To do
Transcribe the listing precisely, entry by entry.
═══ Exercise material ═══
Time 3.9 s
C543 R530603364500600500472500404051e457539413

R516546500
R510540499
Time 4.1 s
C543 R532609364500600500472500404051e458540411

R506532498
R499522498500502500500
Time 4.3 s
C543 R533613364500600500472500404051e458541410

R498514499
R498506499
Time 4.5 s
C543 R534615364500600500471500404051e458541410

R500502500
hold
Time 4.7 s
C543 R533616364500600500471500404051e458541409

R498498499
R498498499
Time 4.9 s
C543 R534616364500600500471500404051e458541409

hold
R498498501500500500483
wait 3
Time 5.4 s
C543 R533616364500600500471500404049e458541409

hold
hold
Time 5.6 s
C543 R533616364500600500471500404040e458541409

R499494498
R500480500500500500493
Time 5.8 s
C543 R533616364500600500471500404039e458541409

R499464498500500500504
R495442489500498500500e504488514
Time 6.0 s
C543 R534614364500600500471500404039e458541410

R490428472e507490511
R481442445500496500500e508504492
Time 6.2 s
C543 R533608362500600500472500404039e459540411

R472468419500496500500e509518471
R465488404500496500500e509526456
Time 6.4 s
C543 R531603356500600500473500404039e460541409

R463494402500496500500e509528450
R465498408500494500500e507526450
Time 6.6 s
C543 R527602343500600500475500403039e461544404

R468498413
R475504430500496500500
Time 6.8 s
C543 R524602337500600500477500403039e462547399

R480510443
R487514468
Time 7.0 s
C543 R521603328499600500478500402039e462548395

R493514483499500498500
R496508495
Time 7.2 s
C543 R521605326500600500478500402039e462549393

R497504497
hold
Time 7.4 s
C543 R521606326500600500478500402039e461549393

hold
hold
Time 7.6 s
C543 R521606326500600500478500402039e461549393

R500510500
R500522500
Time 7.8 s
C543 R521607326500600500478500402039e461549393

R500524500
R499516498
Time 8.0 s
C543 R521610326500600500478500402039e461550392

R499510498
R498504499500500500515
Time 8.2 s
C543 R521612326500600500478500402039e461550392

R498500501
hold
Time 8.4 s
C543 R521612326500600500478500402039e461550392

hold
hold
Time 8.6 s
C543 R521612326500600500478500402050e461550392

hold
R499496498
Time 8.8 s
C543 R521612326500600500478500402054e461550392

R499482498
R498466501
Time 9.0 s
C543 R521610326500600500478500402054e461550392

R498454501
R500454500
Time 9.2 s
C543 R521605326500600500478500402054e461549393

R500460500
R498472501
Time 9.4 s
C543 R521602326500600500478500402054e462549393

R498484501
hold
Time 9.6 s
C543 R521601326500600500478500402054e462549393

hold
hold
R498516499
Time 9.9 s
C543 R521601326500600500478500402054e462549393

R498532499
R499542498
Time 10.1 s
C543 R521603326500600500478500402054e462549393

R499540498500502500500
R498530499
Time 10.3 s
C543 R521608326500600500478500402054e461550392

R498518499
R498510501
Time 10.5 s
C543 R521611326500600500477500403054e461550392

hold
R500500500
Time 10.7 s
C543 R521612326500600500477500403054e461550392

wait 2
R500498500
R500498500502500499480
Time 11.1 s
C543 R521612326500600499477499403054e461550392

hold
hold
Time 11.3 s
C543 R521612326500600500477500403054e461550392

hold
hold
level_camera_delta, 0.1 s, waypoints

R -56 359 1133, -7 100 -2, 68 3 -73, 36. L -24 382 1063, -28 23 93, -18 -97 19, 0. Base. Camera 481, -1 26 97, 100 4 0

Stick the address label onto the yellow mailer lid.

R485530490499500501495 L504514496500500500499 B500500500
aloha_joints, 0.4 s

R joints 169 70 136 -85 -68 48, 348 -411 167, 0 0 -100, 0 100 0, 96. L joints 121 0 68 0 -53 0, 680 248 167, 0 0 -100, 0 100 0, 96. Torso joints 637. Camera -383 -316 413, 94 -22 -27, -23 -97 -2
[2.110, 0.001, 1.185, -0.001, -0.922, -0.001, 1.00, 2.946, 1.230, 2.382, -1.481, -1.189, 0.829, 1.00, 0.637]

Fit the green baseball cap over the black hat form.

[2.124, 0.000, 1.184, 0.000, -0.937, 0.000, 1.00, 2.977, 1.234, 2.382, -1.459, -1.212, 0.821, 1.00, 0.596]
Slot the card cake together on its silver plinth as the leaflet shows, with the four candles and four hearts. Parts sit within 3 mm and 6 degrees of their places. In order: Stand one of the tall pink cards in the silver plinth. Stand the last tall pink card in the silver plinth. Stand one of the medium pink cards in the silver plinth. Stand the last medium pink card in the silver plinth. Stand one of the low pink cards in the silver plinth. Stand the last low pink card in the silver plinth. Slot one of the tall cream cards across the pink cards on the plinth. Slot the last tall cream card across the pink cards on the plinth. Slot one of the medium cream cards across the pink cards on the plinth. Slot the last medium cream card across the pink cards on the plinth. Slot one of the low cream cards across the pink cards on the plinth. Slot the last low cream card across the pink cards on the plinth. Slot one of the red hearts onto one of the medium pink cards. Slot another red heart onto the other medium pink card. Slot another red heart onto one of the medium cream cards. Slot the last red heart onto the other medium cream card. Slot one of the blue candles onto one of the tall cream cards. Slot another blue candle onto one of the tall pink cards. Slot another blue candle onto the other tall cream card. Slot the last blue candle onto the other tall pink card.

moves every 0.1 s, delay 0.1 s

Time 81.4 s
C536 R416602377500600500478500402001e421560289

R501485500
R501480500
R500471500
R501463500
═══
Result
Time 3.9 s
C543 R530603364500600500472500404051e457539413

R516546500
R510540499
Time 4.1 s
C543 R532609364500600500472500404051e458540411

R506532498
R499522498500502500500
Time 4.3 s
C543 R533613364500600500472500404051e458541410

R498514499
R498506499
Time 4.5 s
C543 R534615364500600500471500404051e458541410

R500502500
hold
Time 4.7 s
C543 R533616364500600500471500404051e458541409

R498498499
R498498499
Time 4.9 s
C543 R534616364500600500471500404051e458541409

hold
R498498501500500500483
wait 3
Time 5.4 s
C543 R533616364500600500471500404049e458541409

hold
hold
Time 5.6 s
C543 R533616364500600500471500404040e458541409

R499494498
R500480500500500500493
Time 5.8 s
C543 R533616364500600500471500404039e458541409

R499464498500500500504
R495442489500498500500e504488514
Time 6.0 s
C543 R534614364500600500471500404039e458541410

R490428472e507490511
R481442445500496500500e508504492
Time 6.2 s
C543 R533608362500600500472500404039e459540411

R472468419500496500500e509518471
R465488404500496500500e509526456
Time 6.4 s
C543 R531603356500600500473500404039e460541409

R463494402500496500500e509528450
R465498408500494500500e507526450
Time 6.6 s
C543 R527602343500600500475500403039e461544404

R468498413
R475504430500496500500
Time 6.8 s
C543 R524602337500600500477500403039e462547399

R480510443
R487514468
Time 7.0 s
C543 R521603328499600500478500402039e462548395

R493514483499500498500
R496508495
Time 7.2 s
C543 R521605326500600500478500402039e462549393

R497504497
hold
Time 7.4 s
C543 R521606326500600500478500402039e461549393

hold
hold
Time 7.6 s
C543 R521606326500600500478500402039e461549393

R500510500
R500522500
Time 7.8 s
C543 R521607326500600500478500402039e461549393

R500524500
R499516498
Time 8.0 s
C543 R521610326500600500478500402039e461550392

R499510498
R498504499500500500515
Time 8.2 s
C543 R521612326500600500478500402039e461550392

R498500501
hold
Time 8.4 s
C543 R521612326500600500478500402039e461550392

hold
hold
Time 8.6 s
C543 R521612326500600500478500402050e461550392

hold
R499496498
Time 8.8 s
C543 R521612326500600500478500402054e461550392

R499482498
R498466501
Time 9.0 s
C543 R521610326500600500478500402054e461550392

R498454501
R500454500
Time 9.2 s
C543 R521605326500600500478500402054e461549393

R500460500
R498472501
Time 9.4 s
C543 R521602326500600500478500402054e462549393

R498484501
hold
Time 9.6 s
C543 R521601326500600500478500402054e462549393

hold
hold
R498516499
Time 9.9 s
C543 R521601326500600500478500402054e462549393

R498532499
R499542498
Time 10.1 s
C543 R521603326500600500478500402054e462549393

R499540498500502500500
R498530499
Time 10.3 s
C543 R521608326500600500478500402054e461550392

R498518499
R498510501
Time 10.5 s
C543 R521611326500600500477500403054e461550392

hold
R500500500
Time 10.7 s
C543 R521612326500600500477500403054e461550392

wait 2
R500498500
R500498500502500499480
Time 11.1 s
C543 R521612326500600499477499403054e461550392

hold
hold
Time 11.3 s
C543 R521612326500600500477500403054e461550392

hold
hold
level_camera_delta, 0.1 s, waypoints

R -56 359 1133, -7 100 -2, 68 3 -73, 36. L -24 382 1063, -28 23 93, -18 -97 19, 0. Base. Camera 481, -1 26 97, 100 4 0

Stick the address label onto the yellow mailer lid.

R485530490499500501495 L504514496500500500499 B500500500
aloha_joints, 0.4 s

R joints 169 70 136 -85 -68 48, 348 -411 167, 0 0 -100, 0 100 0, 96. L joints 121 0 68 0 -53 0, 680 248 167, 0 0 -100, 0 100 0, 96. Torso joints 637. Camera -383 -316 413, 94 -22 -27, -23 -97 -2
[2.110, 0.001, 1.185, -0.001, -0.922, -0.001, 1.00, 2.946, 1.230, 2.382, -1.481, -1.189, 0.829, 1.00, 0.637]

Fit the green baseball cap over the black hat form.

[2.124, 0.000, 1.184, 0.000, -0.937, 0.000, 1.00, 2.977, 1.234, 2.382, -1.459, -1.212, 0.821, 1.00, 0.596]
Slot the card cake together on its silver plinth as the leaflet shows, with the four candles and four hearts. Parts sit within 3 mm and 6 degrees of their places. In order: Stand one of the tall pink cards in the silver plinth. Stand the last tall pink card in the silver plinth. Stand one of the medium pink cards in the silver plinth. Stand the last medium pink card in the silver plinth. Stand one of the low pink cards in the silver plinth. Stand the last low pink card in the silver plinth. Slot one of the tall cream cards across the pink cards on the plinth. Slot the last tall cream card across the pink cards on the plinth. Slot one of the medium cream cards across the pink cards on the plinth. Slot the last medium cream card across the pink cards on the plinth. Slot one of the low cream cards across the pink cards on the plinth. Slot the last low cream card across the pink cards on the plinth. Slot one of the red hearts onto one of the medium pink cards. Slot another red heart onto the other medium pink card. Slot another red heart onto one of the medium cream cards. Slot the last red heart onto the other medium cream card. Slot one of the blue candles onto one of the tall cream cards. Slot another blue candle onto one of the tall pink cards. Slot another blue candle onto the other tall cream card. Slot the last blue candle onto the other tall pink card.

moves every 0.1 s, delay 0.1 s

Time 81.4 s
C536 R416602377500600500478500402001e421560289

R501485500
R501480500
R500471500
R501463500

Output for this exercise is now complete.